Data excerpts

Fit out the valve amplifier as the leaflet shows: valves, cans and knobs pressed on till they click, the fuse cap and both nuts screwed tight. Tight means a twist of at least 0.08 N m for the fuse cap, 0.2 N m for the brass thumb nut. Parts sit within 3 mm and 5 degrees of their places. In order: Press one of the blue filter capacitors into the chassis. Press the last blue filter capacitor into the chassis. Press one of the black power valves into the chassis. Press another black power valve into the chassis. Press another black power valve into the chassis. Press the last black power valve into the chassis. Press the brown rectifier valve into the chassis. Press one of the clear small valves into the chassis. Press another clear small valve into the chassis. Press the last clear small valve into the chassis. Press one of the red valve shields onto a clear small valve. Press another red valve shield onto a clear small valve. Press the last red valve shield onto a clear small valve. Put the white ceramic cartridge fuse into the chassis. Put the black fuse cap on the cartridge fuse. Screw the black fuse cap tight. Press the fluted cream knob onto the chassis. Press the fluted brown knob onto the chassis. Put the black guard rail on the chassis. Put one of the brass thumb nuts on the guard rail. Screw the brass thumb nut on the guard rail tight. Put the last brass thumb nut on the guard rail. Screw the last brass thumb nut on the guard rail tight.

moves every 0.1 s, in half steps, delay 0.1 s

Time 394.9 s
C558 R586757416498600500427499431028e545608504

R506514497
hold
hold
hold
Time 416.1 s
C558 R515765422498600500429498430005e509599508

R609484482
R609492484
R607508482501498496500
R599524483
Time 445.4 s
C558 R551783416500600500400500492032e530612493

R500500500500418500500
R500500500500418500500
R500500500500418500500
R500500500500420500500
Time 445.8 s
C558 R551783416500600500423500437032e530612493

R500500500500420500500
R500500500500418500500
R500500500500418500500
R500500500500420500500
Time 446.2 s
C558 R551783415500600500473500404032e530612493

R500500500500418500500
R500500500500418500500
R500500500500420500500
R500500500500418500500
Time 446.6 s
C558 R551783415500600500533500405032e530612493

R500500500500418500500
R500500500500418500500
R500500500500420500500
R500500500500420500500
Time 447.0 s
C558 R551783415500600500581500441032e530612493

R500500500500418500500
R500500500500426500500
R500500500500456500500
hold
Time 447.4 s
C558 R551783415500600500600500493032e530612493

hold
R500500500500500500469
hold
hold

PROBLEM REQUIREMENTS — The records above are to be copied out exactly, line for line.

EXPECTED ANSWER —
Fit out the valve amplifier as the leaflet shows: valves, cans and knobs pressed on till they click, the fuse cap and both nuts screwed tight. Tight means a twist of at least 0.08 N m for the fuse cap, 0.2 N m for the brass thumb nut. Parts sit within 3 mm and 5 degrees of their places. In order: Press one of the blue filter capacitors into the chassis. Press the last blue filter capacitor into the chassis. Press one of the black power valves into the chassis. Press another black power valve into the chassis. Press another black power valve into the chassis. Press the last black power valve into the chassis. Press the brown rectifier valve into the chassis. Press one of the clear small valves into the chassis. Press another clear small valve into the chassis. Press the last clear small valve into the chassis. Press one of the red valve shields onto a clear small valve. Press another red valve shield onto a clear small valve. Press the last red valve shield onto a clear small valve. Put the white ceramic cartridge fuse into the chassis. Put the black fuse cap on the cartridge fuse. Screw the black fuse cap tight. Press the fluted cream knob onto the chassis. Press the fluted brown knob onto the chassis. Put the black guard rail on the chassis. Put one of the brass thumb nuts on the guard rail. Screw the brass thumb nut on the guard rail tight. Put the last brass thumb nut on the guard rail. Screw the last brass thumb nut on the guard rail tight.

moves every 0.1 s, in half steps, delay 0.1 s

Time 394.9 s
C558 R586757416498600500427499431028e545608504

R506514497
hold
hold
hold
Time 416.1 s
C558 R515765422498600500429498430005e509599508

R609484482
R609492484
R607508482501498496500
R599524483
Time 445.4 s
C558 R551783416500600500400500492032e530612493

R500500500500418500500
R500500500500418500500
R500500500500418500500
R500500500500420500500
Time 445.8 s
C558 R551783416500600500423500437032e530612493

R500500500500420500500
R500500500500418500500
R500500500500418500500
R500500500500420500500
Time 446.2 s
C558 R551783415500600500473500404032e530612493

R500500500500418500500
R500500500500418500500
R500500500500420500500
R500500500500418500500
Time 446.6 s
C558 R551783415500600500533500405032e530612493

R500500500500418500500
R500500500500418500500
R500500500500420500500
R500500500500420500500
Time 447.0 s
C558 R551783415500600500581500441032e530612493

R500500500500418500500
R500500500500426500500
R500500500500456500500
hold
Time 447.4 s
C558 R551783415500600500600500493032e530612493

hold
R500500500500500500469
hold
hold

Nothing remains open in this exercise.